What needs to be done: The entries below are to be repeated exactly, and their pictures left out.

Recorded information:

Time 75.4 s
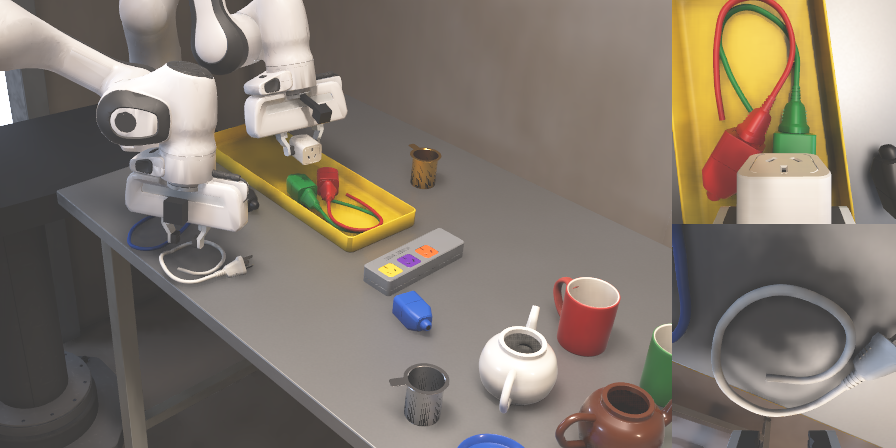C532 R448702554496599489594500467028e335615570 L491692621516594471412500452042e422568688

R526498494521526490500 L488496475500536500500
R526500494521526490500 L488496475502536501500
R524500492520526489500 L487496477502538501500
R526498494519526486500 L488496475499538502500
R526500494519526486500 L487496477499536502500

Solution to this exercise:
Time 75.4 s
C532 R448702554496599489594500467028e335615570 L491692621516594471412500452042e422568688

R526498494521526490500 L488496475500536500500
R526500494521526490500 L488496475502536501500
R524500492520526489500 L487496477502538501500
R526498494519526486500 L488496475499538502500
R526500494519526486500 L487496477499536502500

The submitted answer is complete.